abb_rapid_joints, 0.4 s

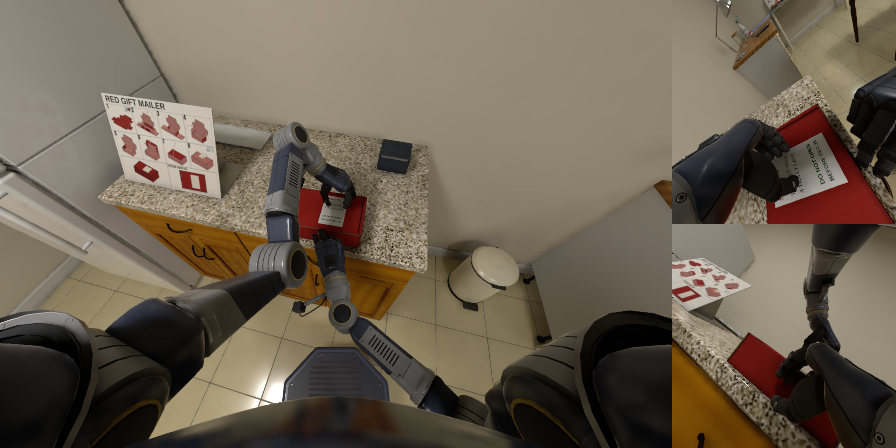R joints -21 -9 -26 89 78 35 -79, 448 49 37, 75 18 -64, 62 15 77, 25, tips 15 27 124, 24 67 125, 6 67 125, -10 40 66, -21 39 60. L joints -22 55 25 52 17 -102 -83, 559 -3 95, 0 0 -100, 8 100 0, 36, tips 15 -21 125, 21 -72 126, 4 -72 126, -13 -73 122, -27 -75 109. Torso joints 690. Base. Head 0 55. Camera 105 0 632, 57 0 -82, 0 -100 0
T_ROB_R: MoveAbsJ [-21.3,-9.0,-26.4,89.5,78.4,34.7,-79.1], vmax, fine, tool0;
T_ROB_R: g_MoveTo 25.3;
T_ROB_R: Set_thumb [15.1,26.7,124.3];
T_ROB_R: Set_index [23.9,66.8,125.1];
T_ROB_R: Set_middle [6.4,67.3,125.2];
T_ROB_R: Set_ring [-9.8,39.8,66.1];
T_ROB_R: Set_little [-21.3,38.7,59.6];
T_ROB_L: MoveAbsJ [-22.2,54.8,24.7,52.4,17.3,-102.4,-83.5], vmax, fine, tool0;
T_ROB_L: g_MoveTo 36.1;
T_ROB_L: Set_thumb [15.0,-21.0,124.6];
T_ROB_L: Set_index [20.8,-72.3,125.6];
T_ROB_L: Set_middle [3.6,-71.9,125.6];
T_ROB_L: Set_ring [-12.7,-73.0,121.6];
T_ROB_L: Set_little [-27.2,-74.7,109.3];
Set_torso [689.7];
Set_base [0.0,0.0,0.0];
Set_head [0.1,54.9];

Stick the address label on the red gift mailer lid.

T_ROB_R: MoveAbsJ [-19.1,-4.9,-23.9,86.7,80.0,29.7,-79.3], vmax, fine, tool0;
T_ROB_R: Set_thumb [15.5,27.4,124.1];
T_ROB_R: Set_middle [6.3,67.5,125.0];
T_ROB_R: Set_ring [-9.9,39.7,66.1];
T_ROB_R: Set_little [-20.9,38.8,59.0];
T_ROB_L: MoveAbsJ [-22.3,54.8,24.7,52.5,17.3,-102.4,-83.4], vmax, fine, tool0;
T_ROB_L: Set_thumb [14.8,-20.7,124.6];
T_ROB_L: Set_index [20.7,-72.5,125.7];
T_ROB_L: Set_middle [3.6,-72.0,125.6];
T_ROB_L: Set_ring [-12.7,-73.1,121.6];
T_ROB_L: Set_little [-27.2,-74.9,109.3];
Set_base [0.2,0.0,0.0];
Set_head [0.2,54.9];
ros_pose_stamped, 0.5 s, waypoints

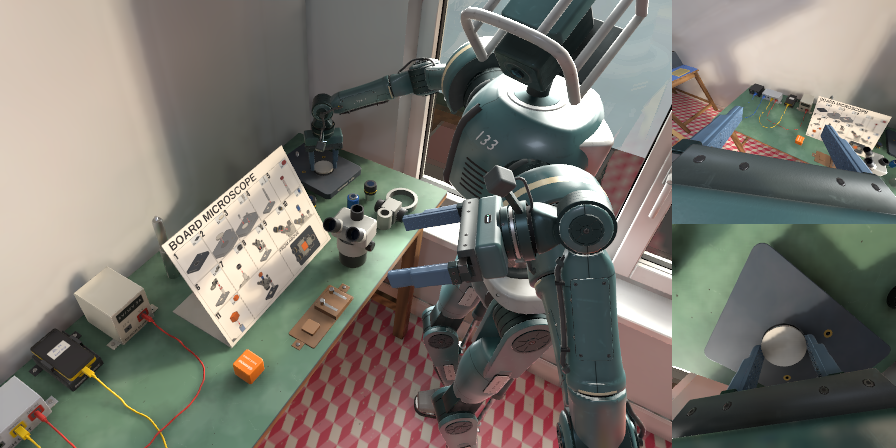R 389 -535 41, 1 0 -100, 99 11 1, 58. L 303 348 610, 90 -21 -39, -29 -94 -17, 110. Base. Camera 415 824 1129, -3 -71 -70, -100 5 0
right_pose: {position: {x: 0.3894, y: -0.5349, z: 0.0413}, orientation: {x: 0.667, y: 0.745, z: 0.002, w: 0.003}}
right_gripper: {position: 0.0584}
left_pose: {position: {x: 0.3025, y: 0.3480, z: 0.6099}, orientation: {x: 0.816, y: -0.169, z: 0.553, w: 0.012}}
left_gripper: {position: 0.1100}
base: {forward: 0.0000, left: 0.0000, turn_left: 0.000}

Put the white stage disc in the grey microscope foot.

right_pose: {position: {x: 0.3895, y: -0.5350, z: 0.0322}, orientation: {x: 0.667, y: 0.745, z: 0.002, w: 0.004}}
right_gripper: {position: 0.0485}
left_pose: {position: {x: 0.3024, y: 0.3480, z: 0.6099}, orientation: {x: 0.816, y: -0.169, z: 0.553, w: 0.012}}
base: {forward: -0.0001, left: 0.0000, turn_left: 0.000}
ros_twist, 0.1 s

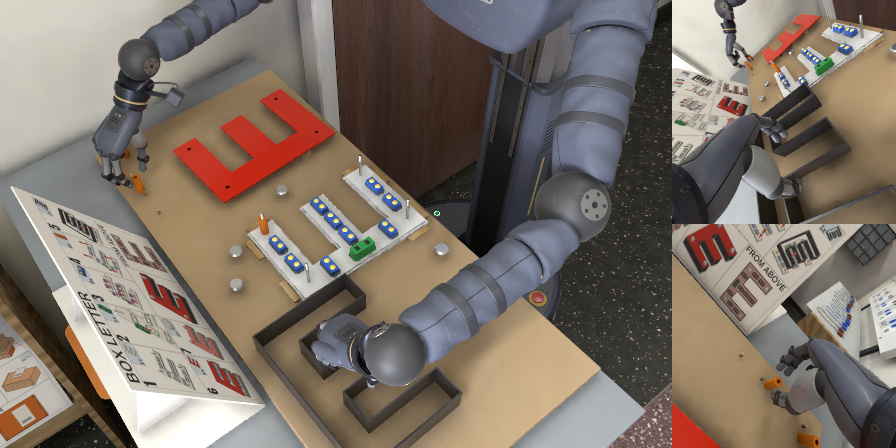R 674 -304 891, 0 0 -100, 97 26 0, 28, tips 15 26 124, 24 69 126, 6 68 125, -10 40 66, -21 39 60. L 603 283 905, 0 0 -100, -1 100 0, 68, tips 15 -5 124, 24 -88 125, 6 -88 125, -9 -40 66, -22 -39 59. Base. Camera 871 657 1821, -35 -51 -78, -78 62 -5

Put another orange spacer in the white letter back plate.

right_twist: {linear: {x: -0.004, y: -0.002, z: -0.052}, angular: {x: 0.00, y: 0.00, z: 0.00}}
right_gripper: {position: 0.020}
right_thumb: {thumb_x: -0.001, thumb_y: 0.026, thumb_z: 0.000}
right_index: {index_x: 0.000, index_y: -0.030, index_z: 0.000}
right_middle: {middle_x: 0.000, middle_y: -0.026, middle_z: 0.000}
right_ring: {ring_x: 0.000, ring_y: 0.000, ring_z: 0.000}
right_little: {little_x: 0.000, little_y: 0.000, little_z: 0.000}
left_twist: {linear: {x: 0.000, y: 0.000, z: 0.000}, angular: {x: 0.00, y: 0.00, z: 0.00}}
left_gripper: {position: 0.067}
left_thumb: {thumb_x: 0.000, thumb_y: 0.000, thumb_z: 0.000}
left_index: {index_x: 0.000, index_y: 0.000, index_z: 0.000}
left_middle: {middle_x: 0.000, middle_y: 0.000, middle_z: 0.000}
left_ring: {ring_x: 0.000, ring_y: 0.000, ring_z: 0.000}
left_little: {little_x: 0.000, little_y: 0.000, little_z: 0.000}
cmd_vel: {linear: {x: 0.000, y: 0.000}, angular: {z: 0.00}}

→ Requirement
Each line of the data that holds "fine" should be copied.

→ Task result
T_ROB_R: MoveAbsJ [-21.3,-9.0,-26.4,89.5,78.4,34.7,-79.1], vmax, fine, tool0;
T_ROB_L: MoveAbsJ [-22.2,54.8,24.7,52.4,17.3,-102.4,-83.5], vmax, fine, tool0;
T_ROB_R: MoveAbsJ [-19.1,-4.9,-23.9,86.7,80.0,29.7,-79.3], vmax, fine, tool0;
T_ROB_L: MoveAbsJ [-22.3,54.8,24.7,52.5,17.3,-102.4,-83.4], vmax, fine, tool0;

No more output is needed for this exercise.